Given proper care, bonsai can live for hundreds of years, with prized specimens being passed from generation to generation, admired for their age and revered as a reminder of those who have cared for them over the centuries. Although these bonsai are extremely beautiful - meticulously cared for over the years and containing such a wealth of knowledge, age is not essential. It is more important that the tree produce the artistic effect desired, that it be in proper proportion to the appropriate container and that it be in good health.
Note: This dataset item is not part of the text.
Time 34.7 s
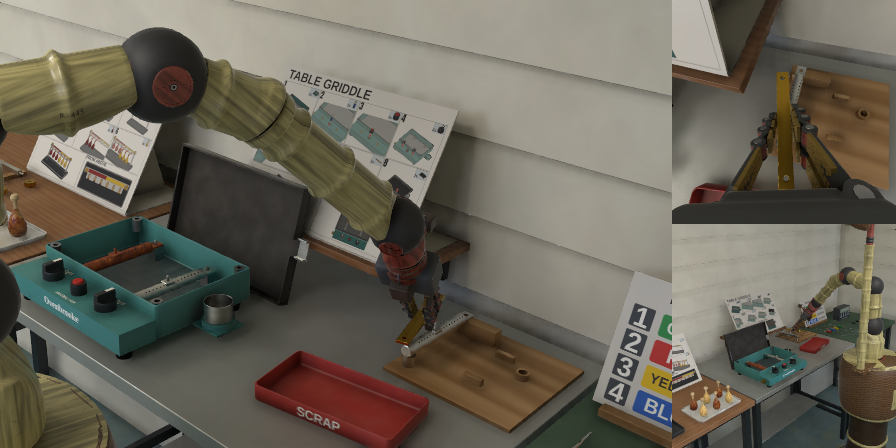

Bonsai are ordinary trees or plants, not special hybrid dwarfs. Small leafed varieties are most suitable, but essentially any plant can be used, regardless of the size it grows in the wild. In Japan, varieties of pine, azalea, camellia, bamboo and plum are most often used. The artist never duplicates nature but rather expresses a personal aesthetic philosophy by manipulating it. The bonsai may suggest many things, but in all cases must look natural and never show the intervention of human hands. Grown in special containers, bonsai are primarily kept outdoors (with the exception of some plants
suited, trained and grown indoors).
There are two major groupings of plants that can be used for bonsai, Indoor Plants and Outdoor plants. Your USDA cold and heat tolerance zone will determine what plants you can use for your outdoor bonsai. Here in Wake County North Carolina we are mostly in zone 7b (temperatures between lO*F and lOO*F). Therefore plants that are made into bonsai such as the Ficus tree, which are tropical plants, must be brought inside after the temperature at night reaches at or below 40*F. Now when using native plants, or plants that can take the cold and hot weather, the bonsai can be left outside under some cover (out of the frost and scorching sun for the most part).